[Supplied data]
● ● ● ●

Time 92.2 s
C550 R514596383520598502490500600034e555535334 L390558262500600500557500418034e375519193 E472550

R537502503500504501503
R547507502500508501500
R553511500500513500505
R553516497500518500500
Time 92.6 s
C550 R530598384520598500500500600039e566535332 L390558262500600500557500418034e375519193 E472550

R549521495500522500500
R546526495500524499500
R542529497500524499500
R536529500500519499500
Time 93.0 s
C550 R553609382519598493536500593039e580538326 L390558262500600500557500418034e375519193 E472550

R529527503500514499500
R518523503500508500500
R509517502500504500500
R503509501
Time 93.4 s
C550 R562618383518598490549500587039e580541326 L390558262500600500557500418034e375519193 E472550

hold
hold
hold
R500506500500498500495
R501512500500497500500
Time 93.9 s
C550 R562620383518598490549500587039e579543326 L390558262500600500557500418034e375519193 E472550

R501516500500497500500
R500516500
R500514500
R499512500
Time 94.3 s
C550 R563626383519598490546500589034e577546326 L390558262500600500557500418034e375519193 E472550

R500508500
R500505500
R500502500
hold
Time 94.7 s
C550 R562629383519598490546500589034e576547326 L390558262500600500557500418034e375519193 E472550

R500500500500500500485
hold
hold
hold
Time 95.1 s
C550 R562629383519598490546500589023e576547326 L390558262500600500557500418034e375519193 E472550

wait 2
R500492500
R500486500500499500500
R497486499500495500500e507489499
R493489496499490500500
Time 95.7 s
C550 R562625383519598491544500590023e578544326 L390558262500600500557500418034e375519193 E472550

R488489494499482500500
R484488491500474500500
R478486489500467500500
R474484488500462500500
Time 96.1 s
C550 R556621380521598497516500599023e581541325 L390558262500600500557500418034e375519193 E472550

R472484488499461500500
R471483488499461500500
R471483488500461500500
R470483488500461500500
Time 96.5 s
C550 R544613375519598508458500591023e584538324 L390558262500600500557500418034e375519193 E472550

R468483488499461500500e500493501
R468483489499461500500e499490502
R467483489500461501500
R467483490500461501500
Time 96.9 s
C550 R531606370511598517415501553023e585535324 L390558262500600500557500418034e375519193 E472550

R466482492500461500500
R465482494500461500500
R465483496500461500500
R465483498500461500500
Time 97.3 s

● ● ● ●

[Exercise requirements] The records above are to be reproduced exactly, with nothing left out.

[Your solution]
Time 92.2 s
C550 R514596383520598502490500600034e555535334 L390558262500600500557500418034e375519193 E472550

R537502503500504501503
R547507502500508501500
R553511500500513500505
R553516497500518500500
Time 92.6 s
C550 R530598384520598500500500600039e566535332 L390558262500600500557500418034e375519193 E472550

R549521495500522500500
R546526495500524499500
R542529497500524499500
R536529500500519499500
Time 93.0 s
C550 R553609382519598493536500593039e580538326 L390558262500600500557500418034e375519193 E472550

R529527503500514499500
R518523503500508500500
R509517502500504500500
R503509501
Time 93.4 s
C550 R562618383518598490549500587039e580541326 L390558262500600500557500418034e375519193 E472550

hold
hold
hold
R500506500500498500495
R501512500500497500500
Time 93.9 s
C550 R562620383518598490549500587039e579543326 L390558262500600500557500418034e375519193 E472550

R501516500500497500500
R500516500
R500514500
R499512500
Time 94.3 s
C550 R563626383519598490546500589034e577546326 L390558262500600500557500418034e375519193 E472550

R500508500
R500505500
R500502500
hold
Time 94.7 s
C550 R562629383519598490546500589034e576547326 L390558262500600500557500418034e375519193 E472550

R500500500500500500485
hold
hold
hold
Time 95.1 s
C550 R562629383519598490546500589023e576547326 L390558262500600500557500418034e375519193 E472550

wait 2
R500492500
R500486500500499500500
R497486499500495500500e507489499
R493489496499490500500
Time 95.7 s
C550 R562625383519598491544500590023e578544326 L390558262500600500557500418034e375519193 E472550

R488489494499482500500
R484488491500474500500
R478486489500467500500
R474484488500462500500
Time 96.1 s
C550 R556621380521598497516500599023e581541325 L390558262500600500557500418034e375519193 E472550

R472484488499461500500
R471483488499461500500
R471483488500461500500
R470483488500461500500
Time 96.5 s
C550 R544613375519598508458500591023e584538324 L390558262500600500557500418034e375519193 E472550

R468483488499461500500e500493501
R468483489499461500500e499490502
R467483489500461501500
R467483490500461501500
Time 96.9 s
C550 R531606370511598517415501553023e585535324 L390558262500600500557500418034e375519193 E472550

R466482492500461500500
R465482494500461500500
R465483496500461500500
R465483498500461500500
Time 97.3 s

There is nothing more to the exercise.